Ole Georg Gjøsteen (9 February 1854 – 19 June 1936) was a Norwegian educator and politician for the Norwegian Labour Party.

==Personal life==
He was born in Stordøen Municipality, and was the older brother of politician and educationalist Johan David Haslund Gjøstein.

In October 1877 he married Emilie Josefine Sundbye. The couple had seven daughters and four sons.

==Career==
An instrument maker by profession, Gjøsteen became involved in the growing worker's movement in Norway. He became a member of Kristiania Arbeidersamfund in 1871, and as political parties were established in the 1880s, Gjøsteen joined the radical wing of the Liberal Party. From 1888 to 1891 he chaired De forenede norske arbeidersamfund.

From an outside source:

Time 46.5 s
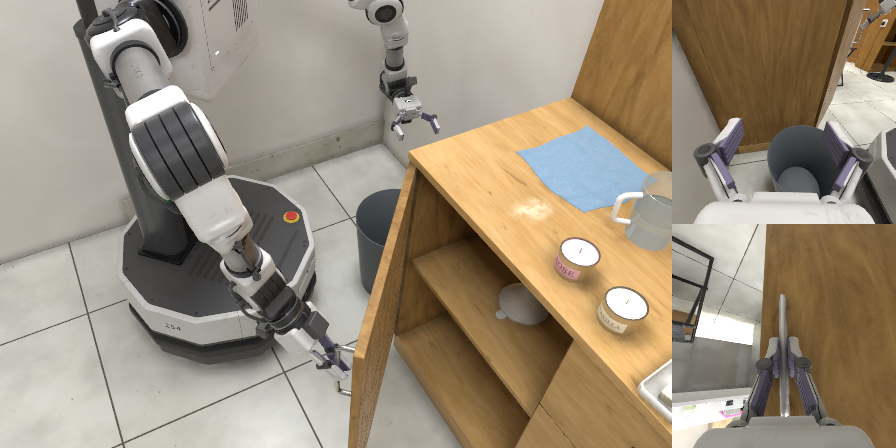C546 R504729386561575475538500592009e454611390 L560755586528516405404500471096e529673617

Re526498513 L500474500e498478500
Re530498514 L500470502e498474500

During this period Gjøsteen was among the founding members of the Norwegian Union of Iron and Metalworkers, and he also left the Liberal Party to found the more radical Norwegian Labour Party in 1887. He chaired this party nationally, from 1892 to 1893. He was elected to Kristiania city council in 1895, and served until 1919. Although not a member of Parliament, he marked himself as a proponent of universal suffrage and dissolution of the personal union between Sweden and Norway. General suffrage would be introduced in 1898 for men, and 1913 for women, whereas the union was dissolved in 1905.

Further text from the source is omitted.